• CLDNs are important components of tight junction proteins, including the classic CLDNs (CLDNs 1-10, 14, 15, 17, 19) and the non-classic CLDNs (CLDNs 11-13, 16, 18, 20-27), with at least 27 family members. CLDN6 is one of the 27 members of the CLDNs family. Its cDNA was isolated from the ectoderm-specific library in 1995 and was identified from the differentiated embryonic body in 2001. CLDN6 is highly specifically expressed in various cancers such as ovarian cancer, testicular cancer, cervical endometrial cancer, liver cancer and lung adenocarcinoma, but is hardly expressed in adult normal tissues. It can activate multiple pathways involved in multiple processes of tumor occurrence, including promoting tumor growth, migration and invasion, and promoting tumor chemoresistance. In recent years, CLDN6 has attracted widespread attention from researchers as a new target for cancer treatment. Various types of anti-cancer drugs targeting the CLDN6 target have been developed, including antibody-conjugated drugs, monoclonal antibodies, bispecific antibodies and CAR-T.
• The exon 3 of mouse Cldn6 gene that encode the whole molecule (ATG to STOP codon) was replaced by human counterparts in B-hCLDN6 mice plus. The promoter, 5’UTR and 3’UTR region of the mouse gene were also retained. The CLDN6 expression was driven by endogenous mouse Cldn6 promoter, while mouse Cldn6 gene transcription and translation will be disrupted.

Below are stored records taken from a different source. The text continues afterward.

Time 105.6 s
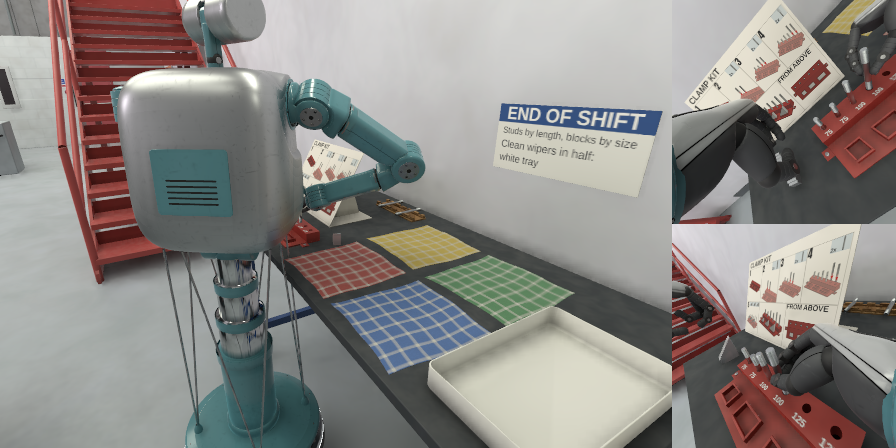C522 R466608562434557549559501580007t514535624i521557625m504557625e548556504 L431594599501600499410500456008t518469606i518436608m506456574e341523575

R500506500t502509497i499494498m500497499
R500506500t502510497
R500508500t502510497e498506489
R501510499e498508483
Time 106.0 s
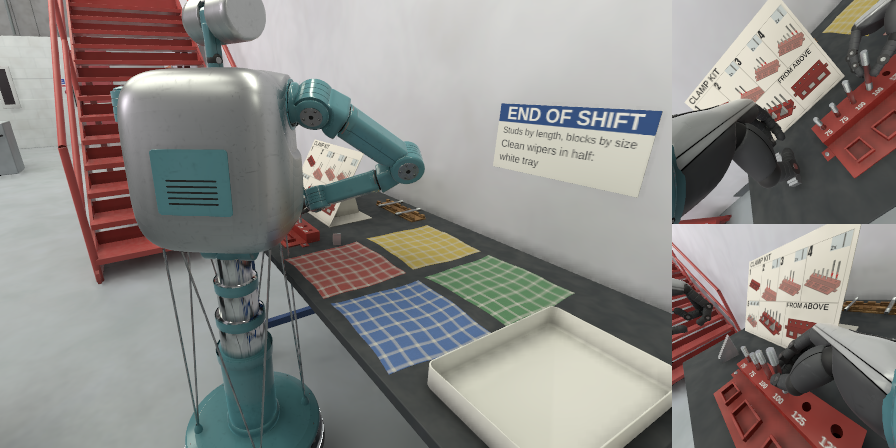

• Human CLDN6 mRNA was only detectable in fetal liver and placenta of homozygous B-hCLDN6 mice plus but not in wild-type C57BL/6JNifdc mice.

Gene targeting strategy for B-hCLDN6 mice plus. The exon 3 of mouse Cldn6 gene that encode the whole molecule (ATG to STOP codon) was replaced by human counterparts in B-hCLDN6 mice plus. The promoter, 5’UTR and 3’UTR region of the mouse gene were also retained. The CLDN6 expression was driven by endogenous mouse Cldn6 promoter, while mouse Cldn6 gene transcription and translation will be disrupted.

Strain specific analysis of CLDN6 mRNA expression in wild-type C57BL/6JNifdc mice and B-hCLDN6 mice plus by RT-PCR. Fetal liver (left) and placenta (right) RNA were isolated from wild-type C57BL/6JNifdc mice (+/+) and homozygous B-hCLDN6 mice plus (H/H), then cDNA libraries were synthesized by reverse transcription, followed by PCR with mouse or human CLDN6 primers. Mouse Cldna6 mRNA was detectable in wild-type C57BL/6JNifdc mice. Human CLDN6 mRNA was only detectable in homozygous B-hCLDN6 mice plus.